Posted on: Tuesday, May 7, 2002

EDITORIAL
Measure on disabled parking should get ax

One of the more poorly considered bills to come out of the 2002 Legislature is a proposal to drastically chop back the minimum fine for illegally parking in stalls reserved for disabled drivers.

Gov. Ben Cayetano has indicated he is considering vetoing the measure. He should, and lawmakers should take another look at the logic they used to pass this piece of legislation.

Rep. Joe Souki said part of the thinking was to give the judge greater discretion in assessing fines for these infractions. Today, the minimum fine is $250, while the maximum goes up to $500. The bill would change the minimum to $100.

We're all in favor of judicial discretion, but this proposal sends the wrong signal to those who would rather callously use parking reserved for drivers with handicaps.

If an honest mistake were made (say the markings were somehow obscured), then the judge has the discretion to dismiss the ticket altogether.

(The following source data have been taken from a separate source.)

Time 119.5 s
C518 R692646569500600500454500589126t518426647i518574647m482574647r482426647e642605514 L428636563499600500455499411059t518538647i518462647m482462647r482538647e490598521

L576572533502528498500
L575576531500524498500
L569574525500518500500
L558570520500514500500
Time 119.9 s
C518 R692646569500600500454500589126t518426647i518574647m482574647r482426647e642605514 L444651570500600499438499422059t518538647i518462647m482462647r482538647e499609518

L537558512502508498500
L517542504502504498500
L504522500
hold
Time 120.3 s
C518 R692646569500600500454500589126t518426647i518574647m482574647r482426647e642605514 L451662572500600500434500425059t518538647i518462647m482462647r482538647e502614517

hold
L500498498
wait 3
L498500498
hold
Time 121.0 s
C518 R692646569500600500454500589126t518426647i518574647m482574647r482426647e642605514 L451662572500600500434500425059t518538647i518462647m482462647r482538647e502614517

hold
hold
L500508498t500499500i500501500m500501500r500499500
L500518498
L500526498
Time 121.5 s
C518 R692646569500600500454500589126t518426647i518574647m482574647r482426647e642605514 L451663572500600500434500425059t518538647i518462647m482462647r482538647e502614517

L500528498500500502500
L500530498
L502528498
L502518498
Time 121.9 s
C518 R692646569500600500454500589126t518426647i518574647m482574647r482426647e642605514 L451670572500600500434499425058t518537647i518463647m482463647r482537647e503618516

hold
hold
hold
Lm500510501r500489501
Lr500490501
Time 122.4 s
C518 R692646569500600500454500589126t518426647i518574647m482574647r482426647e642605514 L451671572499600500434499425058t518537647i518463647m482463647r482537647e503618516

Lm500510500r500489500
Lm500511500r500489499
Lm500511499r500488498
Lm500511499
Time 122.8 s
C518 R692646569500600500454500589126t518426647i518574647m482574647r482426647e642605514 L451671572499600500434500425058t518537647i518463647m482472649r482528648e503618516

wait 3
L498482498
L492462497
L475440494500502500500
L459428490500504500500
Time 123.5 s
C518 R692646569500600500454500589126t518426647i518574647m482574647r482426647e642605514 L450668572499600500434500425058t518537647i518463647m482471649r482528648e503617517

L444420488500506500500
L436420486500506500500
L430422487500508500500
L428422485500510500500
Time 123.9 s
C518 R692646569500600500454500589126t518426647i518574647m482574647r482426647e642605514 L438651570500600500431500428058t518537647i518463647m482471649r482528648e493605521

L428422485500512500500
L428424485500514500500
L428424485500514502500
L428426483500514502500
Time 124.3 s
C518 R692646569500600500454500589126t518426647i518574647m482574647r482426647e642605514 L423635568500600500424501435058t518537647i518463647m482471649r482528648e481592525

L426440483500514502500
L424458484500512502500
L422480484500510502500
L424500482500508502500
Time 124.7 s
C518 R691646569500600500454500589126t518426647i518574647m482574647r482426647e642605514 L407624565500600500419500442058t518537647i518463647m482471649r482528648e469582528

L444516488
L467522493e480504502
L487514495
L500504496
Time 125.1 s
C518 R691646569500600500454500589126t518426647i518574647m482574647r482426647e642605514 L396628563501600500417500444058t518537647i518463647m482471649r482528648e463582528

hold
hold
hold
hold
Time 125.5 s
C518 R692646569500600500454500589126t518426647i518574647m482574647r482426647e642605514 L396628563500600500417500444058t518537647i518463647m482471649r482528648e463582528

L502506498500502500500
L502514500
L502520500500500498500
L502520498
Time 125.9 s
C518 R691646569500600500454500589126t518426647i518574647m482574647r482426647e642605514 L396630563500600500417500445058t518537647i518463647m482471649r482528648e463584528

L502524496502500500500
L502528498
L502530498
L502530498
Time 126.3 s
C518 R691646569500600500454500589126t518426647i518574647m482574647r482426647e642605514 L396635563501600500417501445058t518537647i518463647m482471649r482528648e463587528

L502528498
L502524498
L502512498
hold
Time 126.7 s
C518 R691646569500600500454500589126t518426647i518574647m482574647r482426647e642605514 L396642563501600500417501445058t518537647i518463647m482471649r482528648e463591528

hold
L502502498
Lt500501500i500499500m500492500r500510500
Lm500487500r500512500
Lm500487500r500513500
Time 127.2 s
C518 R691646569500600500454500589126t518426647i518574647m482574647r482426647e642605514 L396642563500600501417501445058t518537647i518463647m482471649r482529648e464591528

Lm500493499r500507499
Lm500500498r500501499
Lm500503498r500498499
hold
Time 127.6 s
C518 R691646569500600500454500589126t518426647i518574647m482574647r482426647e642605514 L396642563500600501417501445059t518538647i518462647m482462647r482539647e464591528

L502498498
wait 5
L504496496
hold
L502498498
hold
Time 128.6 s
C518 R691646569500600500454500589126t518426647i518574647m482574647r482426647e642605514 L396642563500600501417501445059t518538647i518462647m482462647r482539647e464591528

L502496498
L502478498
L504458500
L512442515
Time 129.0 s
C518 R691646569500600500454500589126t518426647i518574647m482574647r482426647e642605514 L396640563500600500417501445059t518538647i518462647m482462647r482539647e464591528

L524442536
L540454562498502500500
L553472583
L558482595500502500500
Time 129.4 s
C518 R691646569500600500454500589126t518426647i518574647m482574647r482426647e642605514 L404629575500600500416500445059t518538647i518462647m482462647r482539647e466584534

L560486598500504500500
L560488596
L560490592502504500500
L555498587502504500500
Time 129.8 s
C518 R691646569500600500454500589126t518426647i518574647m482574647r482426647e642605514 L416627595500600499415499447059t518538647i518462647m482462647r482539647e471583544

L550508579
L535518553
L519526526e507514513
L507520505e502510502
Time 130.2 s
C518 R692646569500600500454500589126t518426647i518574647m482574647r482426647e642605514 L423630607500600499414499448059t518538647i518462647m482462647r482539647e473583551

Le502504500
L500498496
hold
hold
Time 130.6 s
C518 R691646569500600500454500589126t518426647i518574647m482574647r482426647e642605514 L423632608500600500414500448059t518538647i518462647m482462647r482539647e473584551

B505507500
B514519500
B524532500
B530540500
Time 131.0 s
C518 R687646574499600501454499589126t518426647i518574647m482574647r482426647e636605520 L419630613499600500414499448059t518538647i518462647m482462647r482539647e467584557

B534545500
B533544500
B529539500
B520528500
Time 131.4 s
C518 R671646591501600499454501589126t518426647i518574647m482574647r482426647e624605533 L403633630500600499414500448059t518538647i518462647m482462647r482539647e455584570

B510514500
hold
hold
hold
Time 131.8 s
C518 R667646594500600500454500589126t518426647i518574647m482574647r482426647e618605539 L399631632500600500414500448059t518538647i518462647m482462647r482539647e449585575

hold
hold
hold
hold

But a stiff fine is absolutely necessary to send home the message that use of handicapped stalls by those with no need is more than an ordinary parking violation. It is a direct affront to people who have a tough enough time as it is getting around in an environment that has been built largely without the disabled in mind.

Police officials say the $250 fine is an effective attention-getter. Most drivers who get one of those tickets are unlikely to use one of those reserved stalls again.

While a veto would lose some changes to the law that had been sought by the disabled community, on balance it makes sense. Those changes can be made next year.